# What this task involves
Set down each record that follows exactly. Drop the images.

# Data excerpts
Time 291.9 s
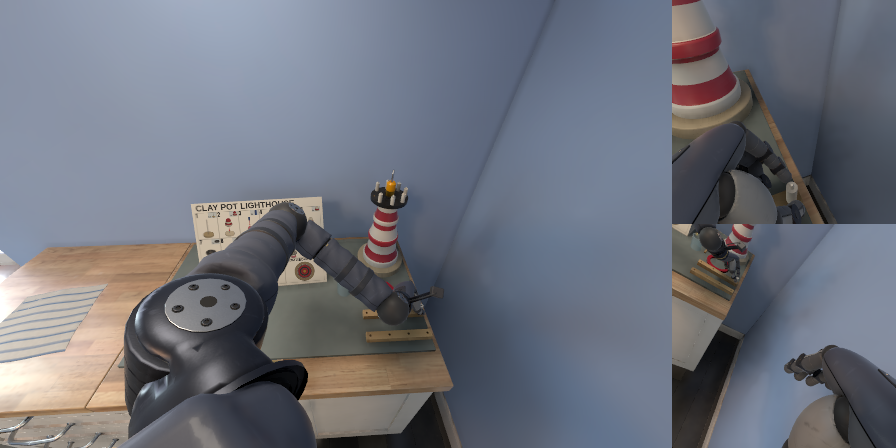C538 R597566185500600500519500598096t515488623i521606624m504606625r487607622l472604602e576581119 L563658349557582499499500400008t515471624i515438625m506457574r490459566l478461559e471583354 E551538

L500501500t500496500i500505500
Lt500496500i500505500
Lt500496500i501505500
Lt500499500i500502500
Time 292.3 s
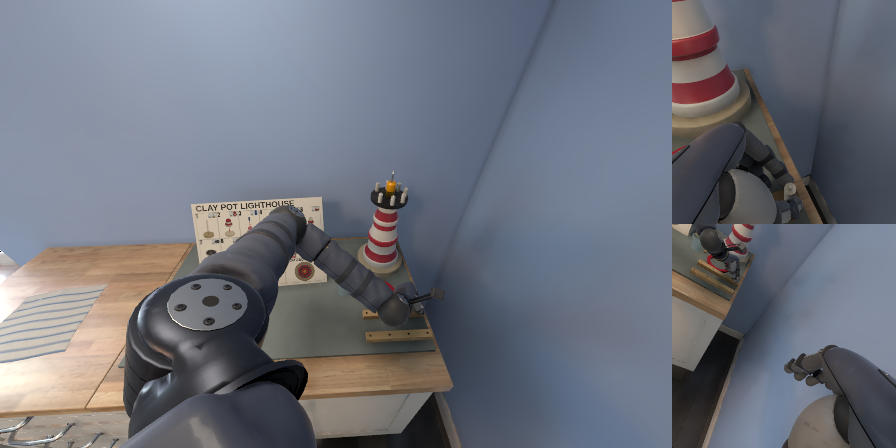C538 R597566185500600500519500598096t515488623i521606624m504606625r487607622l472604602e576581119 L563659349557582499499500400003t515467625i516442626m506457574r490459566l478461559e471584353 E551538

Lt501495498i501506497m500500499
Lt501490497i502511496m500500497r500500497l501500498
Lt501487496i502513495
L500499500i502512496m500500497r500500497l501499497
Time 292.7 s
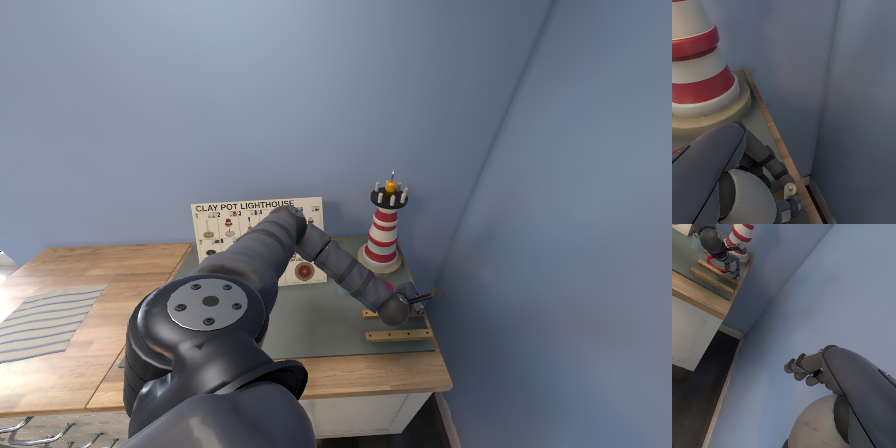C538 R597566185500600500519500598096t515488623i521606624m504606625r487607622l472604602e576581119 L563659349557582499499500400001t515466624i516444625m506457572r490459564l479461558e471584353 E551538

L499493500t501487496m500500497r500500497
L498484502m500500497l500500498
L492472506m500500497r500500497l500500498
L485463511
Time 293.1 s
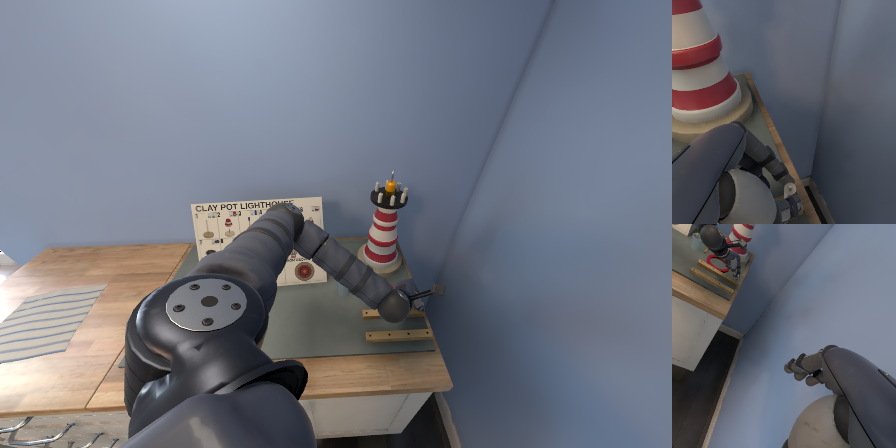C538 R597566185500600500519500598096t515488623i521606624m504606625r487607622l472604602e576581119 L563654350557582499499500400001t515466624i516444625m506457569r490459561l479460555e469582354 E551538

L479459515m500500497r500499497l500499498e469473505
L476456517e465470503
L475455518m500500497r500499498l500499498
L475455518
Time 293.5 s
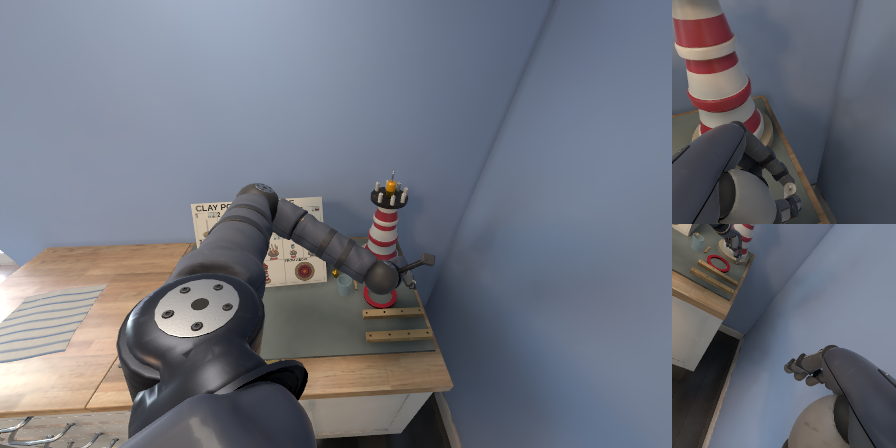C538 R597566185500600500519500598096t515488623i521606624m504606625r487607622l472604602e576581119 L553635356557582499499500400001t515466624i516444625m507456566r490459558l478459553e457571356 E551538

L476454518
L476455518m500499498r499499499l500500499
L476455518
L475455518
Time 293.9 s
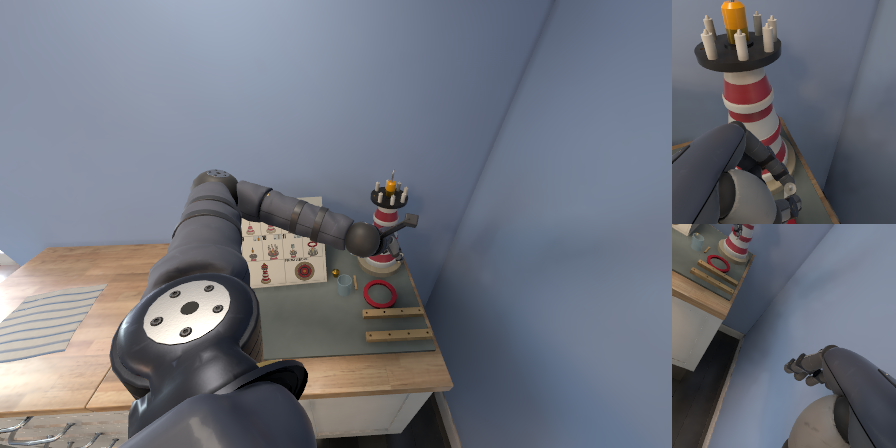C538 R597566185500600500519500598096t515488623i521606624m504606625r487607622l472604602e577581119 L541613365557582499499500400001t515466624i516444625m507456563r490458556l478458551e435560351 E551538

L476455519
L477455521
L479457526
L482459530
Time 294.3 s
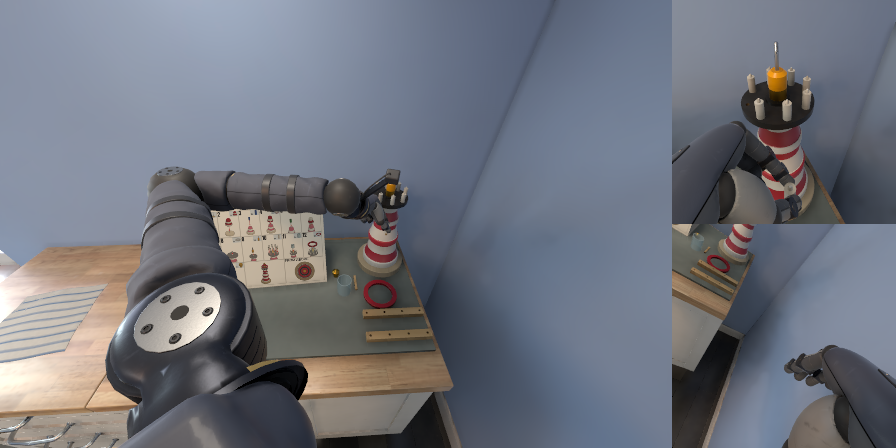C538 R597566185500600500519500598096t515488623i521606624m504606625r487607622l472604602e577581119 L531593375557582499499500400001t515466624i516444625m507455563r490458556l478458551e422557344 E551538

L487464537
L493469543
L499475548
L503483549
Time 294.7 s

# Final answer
Time 291.9 s
C538 R597566185500600500519500598096t515488623i521606624m504606625r487607622l472604602e576581119 L563658349557582499499500400008t515471624i515438625m506457574r490459566l478461559e471583354 E551538

L500501500t500496500i500505500
Lt500496500i500505500
Lt500496500i501505500
Lt500499500i500502500
Time 292.3 s
C538 R597566185500600500519500598096t515488623i521606624m504606625r487607622l472604602e576581119 L563659349557582499499500400003t515467625i516442626m506457574r490459566l478461559e471584353 E551538

Lt501495498i501506497m500500499
Lt501490497i502511496m500500497r500500497l501500498
Lt501487496i502513495
L500499500i502512496m500500497r500500497l501499497
Time 292.7 s
C538 R597566185500600500519500598096t515488623i521606624m504606625r487607622l472604602e576581119 L563659349557582499499500400001t515466624i516444625m506457572r490459564l479461558e471584353 E551538

L499493500t501487496m500500497r500500497
L498484502m500500497l500500498
L492472506m500500497r500500497l500500498
L485463511
Time 293.1 s
C538 R597566185500600500519500598096t515488623i521606624m504606625r487607622l472604602e576581119 L563654350557582499499500400001t515466624i516444625m506457569r490459561l479460555e469582354 E551538

L479459515m500500497r500499497l500499498e469473505
L476456517e465470503
L475455518m500500497r500499498l500499498
L475455518
Time 293.5 s
C538 R597566185500600500519500598096t515488623i521606624m504606625r487607622l472604602e576581119 L553635356557582499499500400001t515466624i516444625m507456566r490459558l478459553e457571356 E551538

L476454518
L476455518m500499498r499499499l500500499
L476455518
L475455518
Time 293.9 s
C538 R597566185500600500519500598096t515488623i521606624m504606625r487607622l472604602e577581119 L541613365557582499499500400001t515466624i516444625m507456563r490458556l478458551e435560351 E551538

L476455519
L477455521
L479457526
L482459530
Time 294.3 s
C538 R597566185500600500519500598096t515488623i521606624m504606625r487607622l472604602e577581119 L531593375557582499499500400001t515466624i516444625m507455563r490458556l478458551e422557344 E551538

L487464537
L493469543
L499475548
L503483549
Time 294.7 s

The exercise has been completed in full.